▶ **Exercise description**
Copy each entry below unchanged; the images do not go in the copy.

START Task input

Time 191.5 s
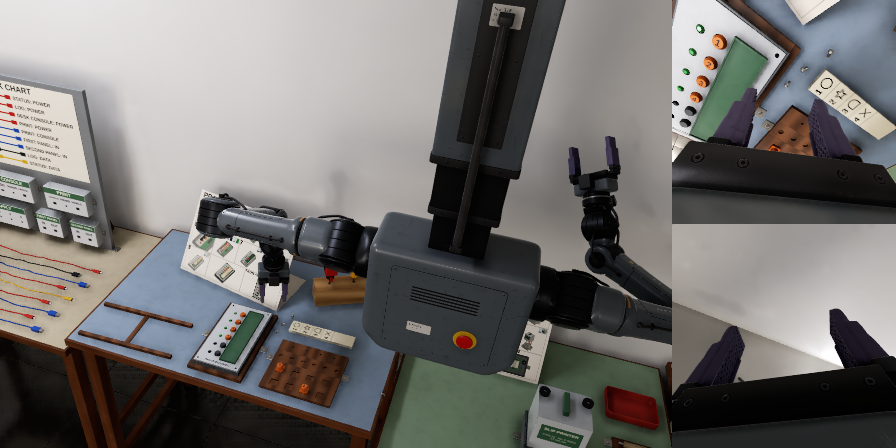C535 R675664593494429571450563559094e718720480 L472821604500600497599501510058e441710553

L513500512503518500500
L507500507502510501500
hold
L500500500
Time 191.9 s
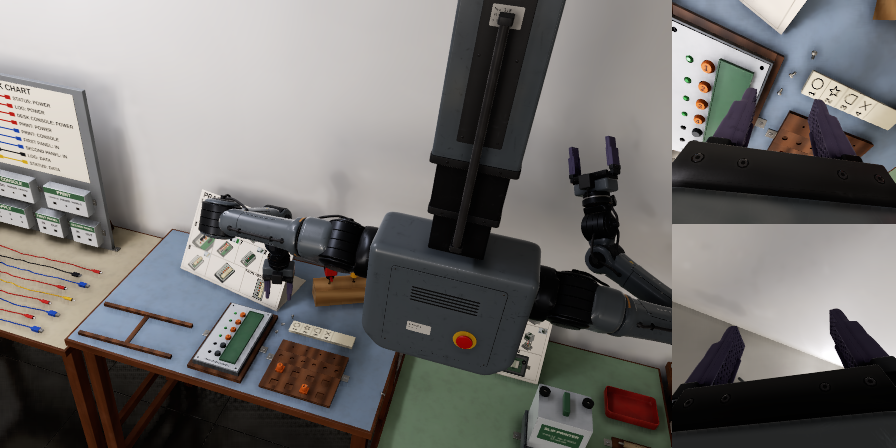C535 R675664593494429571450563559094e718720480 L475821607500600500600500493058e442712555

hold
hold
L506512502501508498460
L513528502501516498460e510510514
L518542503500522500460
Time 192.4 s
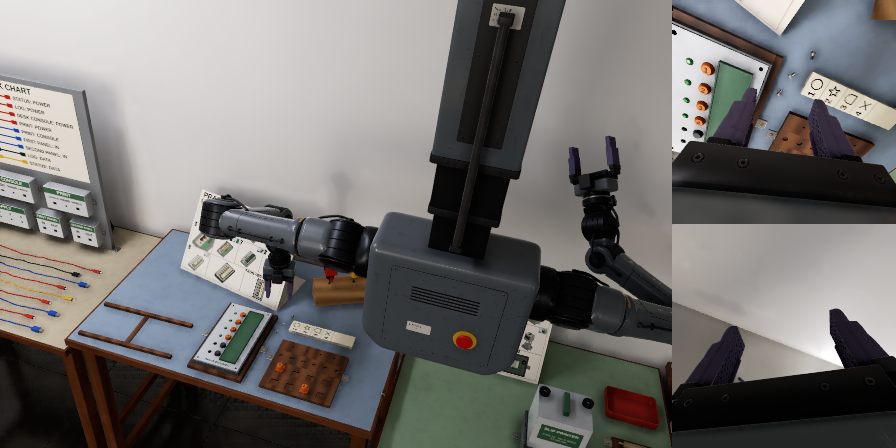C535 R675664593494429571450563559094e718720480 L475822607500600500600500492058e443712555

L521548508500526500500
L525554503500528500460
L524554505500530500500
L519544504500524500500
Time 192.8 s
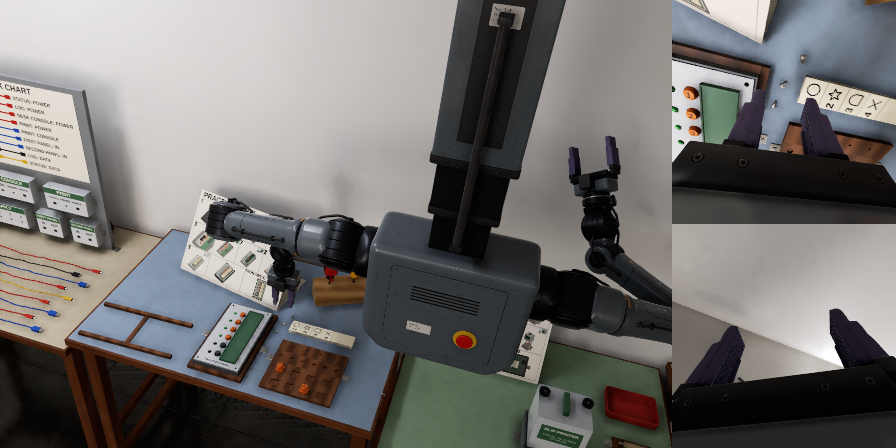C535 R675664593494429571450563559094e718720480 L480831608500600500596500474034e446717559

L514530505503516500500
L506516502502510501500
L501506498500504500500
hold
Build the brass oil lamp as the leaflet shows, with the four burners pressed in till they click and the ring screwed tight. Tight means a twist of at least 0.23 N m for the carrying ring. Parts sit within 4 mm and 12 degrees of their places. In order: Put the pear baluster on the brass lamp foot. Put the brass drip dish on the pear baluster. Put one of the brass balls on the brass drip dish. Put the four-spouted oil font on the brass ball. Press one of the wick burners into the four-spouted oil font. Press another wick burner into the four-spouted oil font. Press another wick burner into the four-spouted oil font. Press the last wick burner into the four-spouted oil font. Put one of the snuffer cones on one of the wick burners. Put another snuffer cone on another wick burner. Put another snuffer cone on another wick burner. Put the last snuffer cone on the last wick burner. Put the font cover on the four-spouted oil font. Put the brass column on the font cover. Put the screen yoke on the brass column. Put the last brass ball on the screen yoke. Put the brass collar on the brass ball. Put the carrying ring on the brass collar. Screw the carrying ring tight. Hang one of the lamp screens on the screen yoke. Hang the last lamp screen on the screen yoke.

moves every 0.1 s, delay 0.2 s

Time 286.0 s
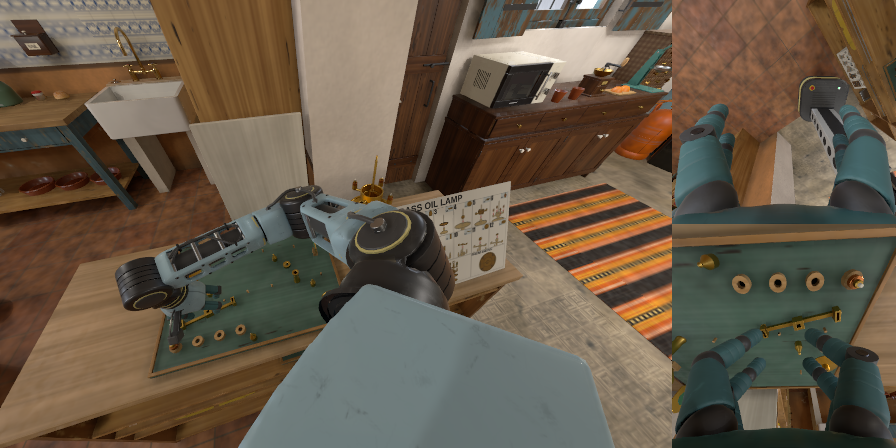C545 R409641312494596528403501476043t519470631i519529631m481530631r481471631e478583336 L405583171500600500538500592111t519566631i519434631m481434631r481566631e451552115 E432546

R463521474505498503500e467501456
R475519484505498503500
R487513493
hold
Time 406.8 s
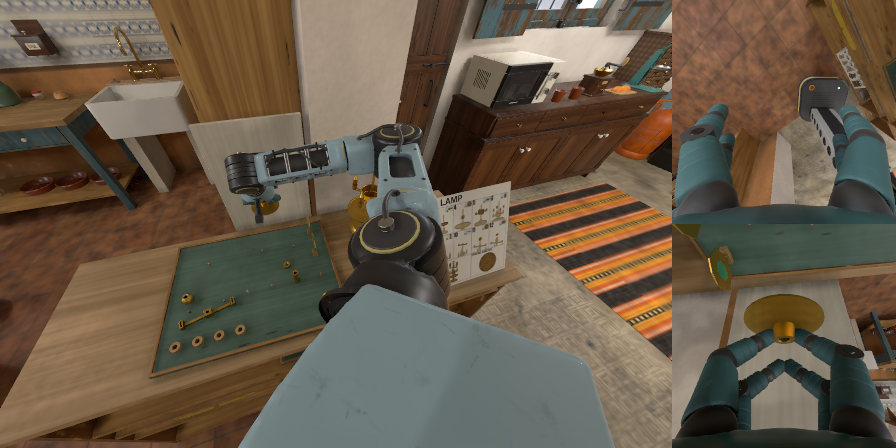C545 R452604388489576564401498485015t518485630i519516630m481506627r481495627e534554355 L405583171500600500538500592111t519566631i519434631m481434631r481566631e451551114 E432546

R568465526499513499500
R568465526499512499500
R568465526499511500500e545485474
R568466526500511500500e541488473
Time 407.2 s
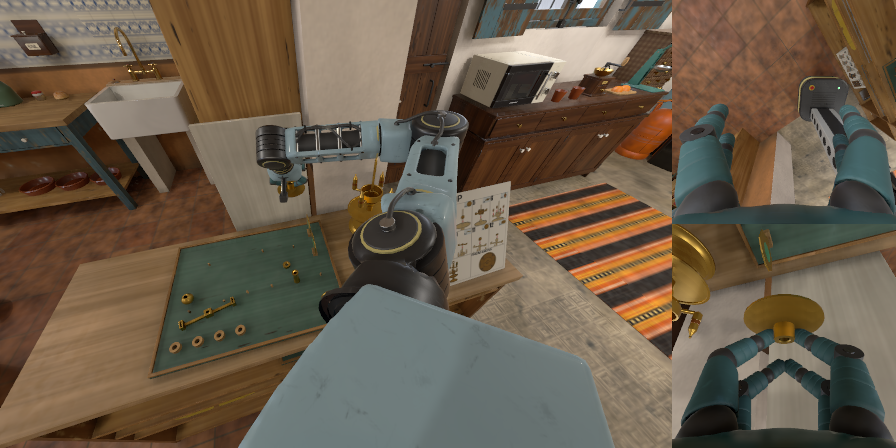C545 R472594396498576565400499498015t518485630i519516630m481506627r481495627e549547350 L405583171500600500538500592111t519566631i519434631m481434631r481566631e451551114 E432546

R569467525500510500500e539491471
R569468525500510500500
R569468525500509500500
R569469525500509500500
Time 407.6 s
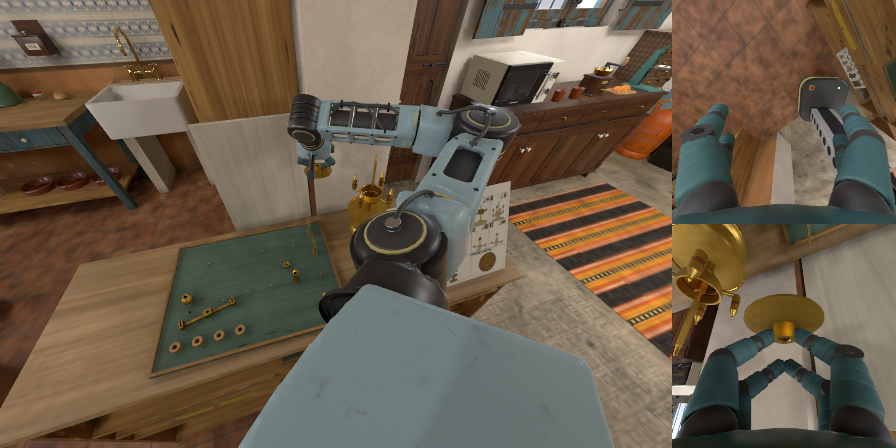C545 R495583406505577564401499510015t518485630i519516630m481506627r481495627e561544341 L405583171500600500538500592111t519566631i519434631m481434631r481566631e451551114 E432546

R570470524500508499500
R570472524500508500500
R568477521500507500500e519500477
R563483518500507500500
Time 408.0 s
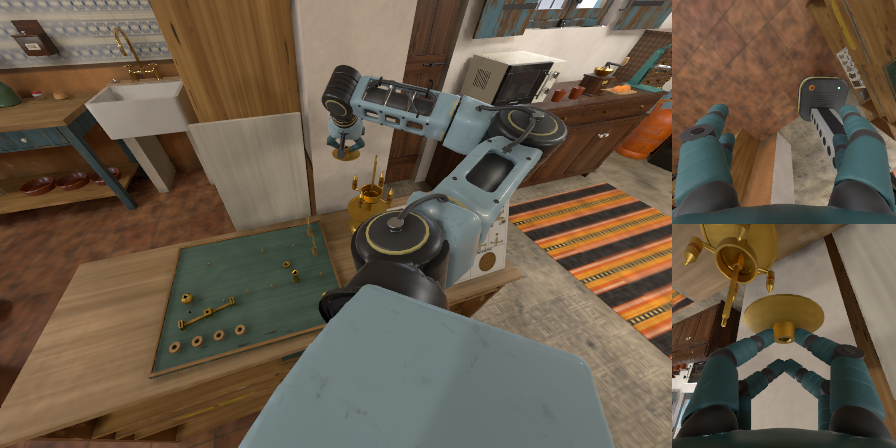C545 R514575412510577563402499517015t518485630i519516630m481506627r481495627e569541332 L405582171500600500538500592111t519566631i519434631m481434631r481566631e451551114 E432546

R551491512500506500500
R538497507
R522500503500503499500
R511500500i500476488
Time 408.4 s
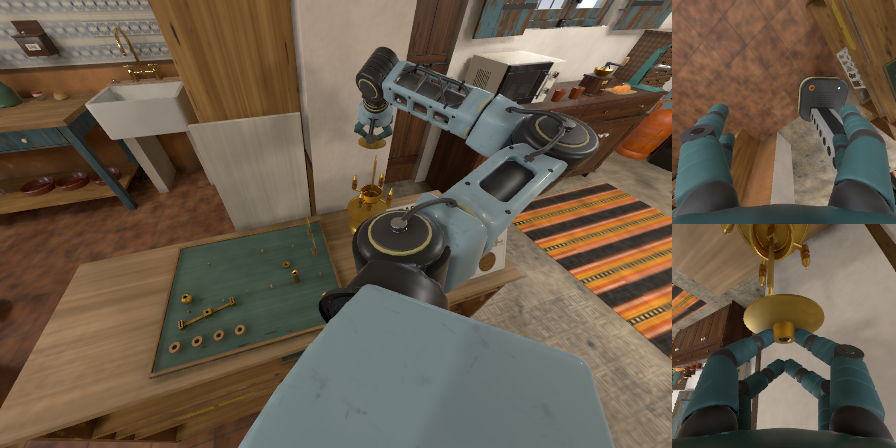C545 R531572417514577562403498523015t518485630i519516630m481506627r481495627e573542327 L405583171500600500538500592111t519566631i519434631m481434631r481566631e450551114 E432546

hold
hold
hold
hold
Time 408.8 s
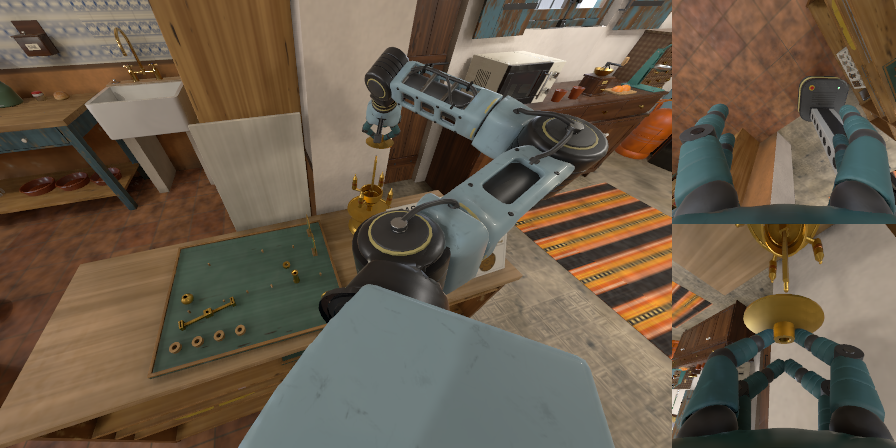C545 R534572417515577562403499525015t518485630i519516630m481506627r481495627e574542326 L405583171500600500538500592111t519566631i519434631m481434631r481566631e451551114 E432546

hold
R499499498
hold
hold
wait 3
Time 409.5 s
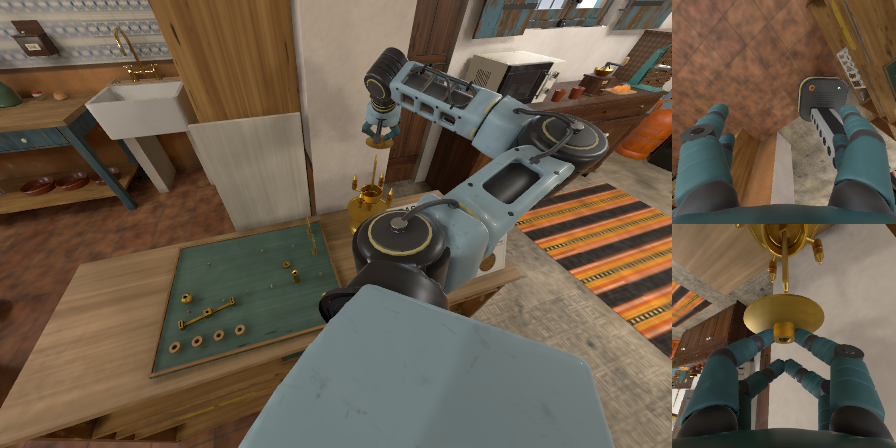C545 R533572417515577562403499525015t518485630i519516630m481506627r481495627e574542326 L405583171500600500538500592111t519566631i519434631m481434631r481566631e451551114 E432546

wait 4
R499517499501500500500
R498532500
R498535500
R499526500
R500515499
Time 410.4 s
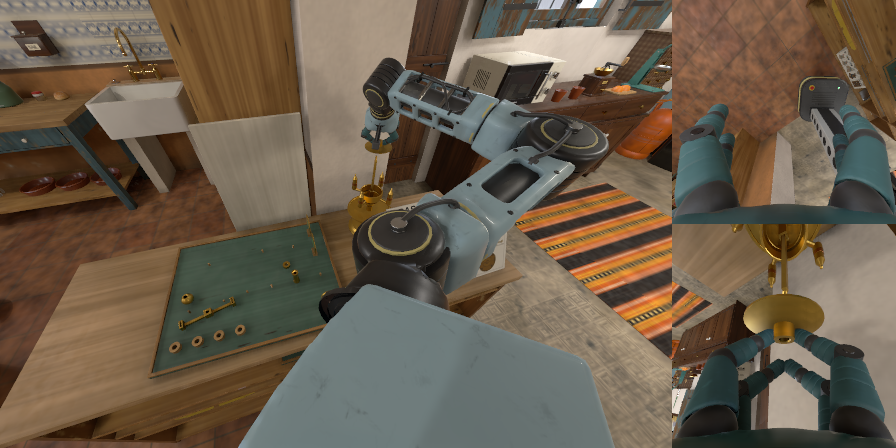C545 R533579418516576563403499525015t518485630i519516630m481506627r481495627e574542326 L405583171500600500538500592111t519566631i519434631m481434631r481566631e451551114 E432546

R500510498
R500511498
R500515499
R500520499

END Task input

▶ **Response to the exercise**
Time 191.5 s
C535 R675664593494429571450563559094e718720480 L472821604500600497599501510058e441710553

L513500512503518500500
L507500507502510501500
hold
L500500500
Time 191.9 s
C535 R675664593494429571450563559094e718720480 L475821607500600500600500493058e442712555

hold
hold
L506512502501508498460
L513528502501516498460e510510514
L518542503500522500460
Time 192.4 s
C535 R675664593494429571450563559094e718720480 L475822607500600500600500492058e443712555

L521548508500526500500
L525554503500528500460
L524554505500530500500
L519544504500524500500
Time 192.8 s
C535 R675664593494429571450563559094e718720480 L480831608500600500596500474034e446717559

L514530505503516500500
L506516502502510501500
L501506498500504500500
hold
Build the brass oil lamp as the leaflet shows, with the four burners pressed in till they click and the ring screwed tight. Tight means a twist of at least 0.23 N m for the carrying ring. Parts sit within 4 mm and 12 degrees of their places. In order: Put the pear baluster on the brass lamp foot. Put the brass drip dish on the pear baluster. Put one of the brass balls on the brass drip dish. Put the four-spouted oil font on the brass ball. Press one of the wick burners into the four-spouted oil font. Press another wick burner into the four-spouted oil font. Press another wick burner into the four-spouted oil font. Press the last wick burner into the four-spouted oil font. Put one of the snuffer cones on one of the wick burners. Put another snuffer cone on another wick burner. Put another snuffer cone on another wick burner. Put the last snuffer cone on the last wick burner. Put the font cover on the four-spouted oil font. Put the brass column on the font cover. Put the screen yoke on the brass column. Put the last brass ball on the screen yoke. Put the brass collar on the brass ball. Put the carrying ring on the brass collar. Screw the carrying ring tight. Hang one of the lamp screens on the screen yoke. Hang the last lamp screen on the screen yoke.

moves every 0.1 s, delay 0.2 s

Time 286.0 s
C545 R409641312494596528403501476043t519470631i519529631m481530631r481471631e478583336 L405583171500600500538500592111t519566631i519434631m481434631r481566631e451552115 E432546

R463521474505498503500e467501456
R475519484505498503500
R487513493
hold
Time 406.8 s
C545 R452604388489576564401498485015t518485630i519516630m481506627r481495627e534554355 L405583171500600500538500592111t519566631i519434631m481434631r481566631e451551114 E432546

R568465526499513499500
R568465526499512499500
R568465526499511500500e545485474
R568466526500511500500e541488473
Time 407.2 s
C545 R472594396498576565400499498015t518485630i519516630m481506627r481495627e549547350 L405583171500600500538500592111t519566631i519434631m481434631r481566631e451551114 E432546

R569467525500510500500e539491471
R569468525500510500500
R569468525500509500500
R569469525500509500500
Time 407.6 s
C545 R495583406505577564401499510015t518485630i519516630m481506627r481495627e561544341 L405583171500600500538500592111t519566631i519434631m481434631r481566631e451551114 E432546

R570470524500508499500
R570472524500508500500
R568477521500507500500e519500477
R563483518500507500500
Time 408.0 s
C545 R514575412510577563402499517015t518485630i519516630m481506627r481495627e569541332 L405582171500600500538500592111t519566631i519434631m481434631r481566631e451551114 E432546

R551491512500506500500
R538497507
R522500503500503499500
R511500500i500476488
Time 408.4 s
C545 R531572417514577562403498523015t518485630i519516630m481506627r481495627e573542327 L405583171500600500538500592111t519566631i519434631m481434631r481566631e450551114 E432546

hold
hold
hold
hold
Time 408.8 s
C545 R534572417515577562403499525015t518485630i519516630m481506627r481495627e574542326 L405583171500600500538500592111t519566631i519434631m481434631r481566631e451551114 E432546

hold
R499499498
hold
hold
wait 3
Time 409.5 s
C545 R533572417515577562403499525015t518485630i519516630m481506627r481495627e574542326 L405583171500600500538500592111t519566631i519434631m481434631r481566631e451551114 E432546

wait 4
R499517499501500500500
R498532500
R498535500
R499526500
R500515499
Time 410.4 s
C545 R533579418516576563403499525015t518485630i519516630m481506627r481495627e574542326 L405583171500600500538500592111t519566631i519434631m481434631r481566631e451551114 E432546

R500510498
R500511498
R500515499
R500520499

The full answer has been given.